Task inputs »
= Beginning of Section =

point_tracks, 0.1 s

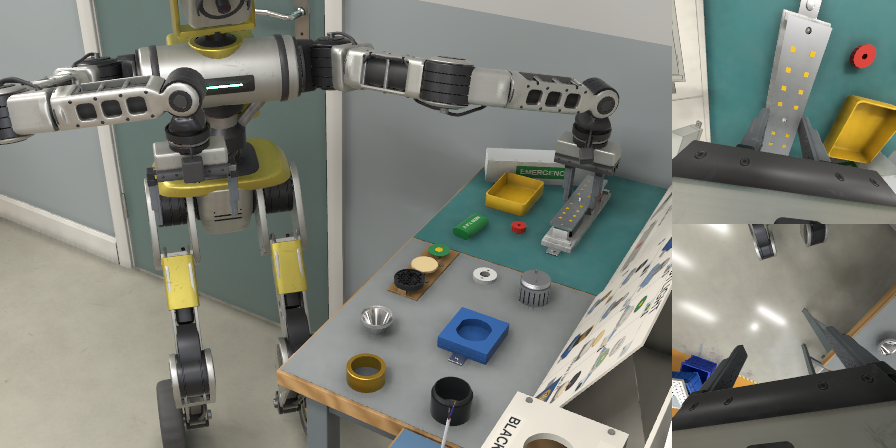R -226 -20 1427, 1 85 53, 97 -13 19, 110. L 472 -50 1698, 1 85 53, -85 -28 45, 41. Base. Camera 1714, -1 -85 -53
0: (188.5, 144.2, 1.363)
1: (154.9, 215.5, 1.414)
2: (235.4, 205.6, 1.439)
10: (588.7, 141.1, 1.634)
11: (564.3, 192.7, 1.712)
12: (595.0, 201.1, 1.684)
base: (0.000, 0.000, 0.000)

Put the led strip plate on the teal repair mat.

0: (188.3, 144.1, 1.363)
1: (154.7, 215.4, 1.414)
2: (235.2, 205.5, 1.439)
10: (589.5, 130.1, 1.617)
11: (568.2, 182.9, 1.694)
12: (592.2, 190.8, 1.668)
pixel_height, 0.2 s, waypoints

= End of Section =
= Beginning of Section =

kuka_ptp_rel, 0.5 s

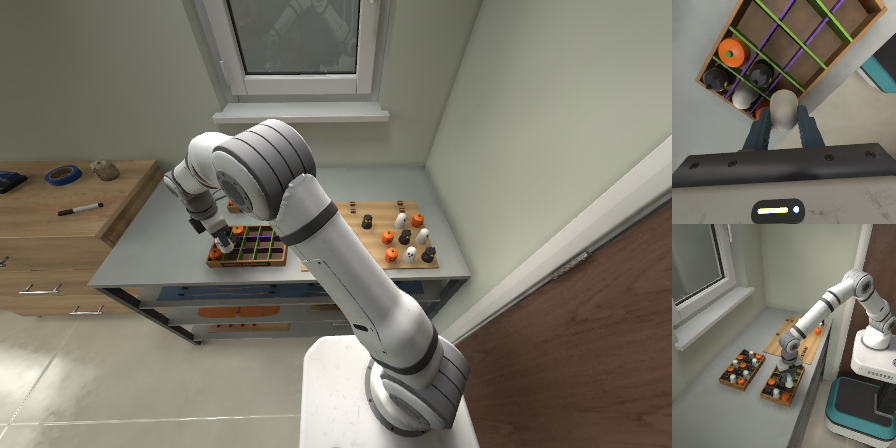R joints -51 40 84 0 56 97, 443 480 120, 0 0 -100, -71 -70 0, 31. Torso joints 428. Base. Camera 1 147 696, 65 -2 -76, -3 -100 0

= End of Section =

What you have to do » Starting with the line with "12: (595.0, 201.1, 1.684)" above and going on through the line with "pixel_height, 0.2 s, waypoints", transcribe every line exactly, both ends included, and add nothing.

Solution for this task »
12: (595.0, 201.1, 1.684)
base: (0.000, 0.000, 0.000)

Put the led strip plate on the teal repair mat.

0: (188.3, 144.1, 1.363)
1: (154.7, 215.4, 1.414)
2: (235.2, 205.5, 1.439)
10: (589.5, 130.1, 1.617)
11: (568.2, 182.9, 1.694)
12: (592.2, 190.8, 1.668)
pixel_height, 0.2 s, waypoints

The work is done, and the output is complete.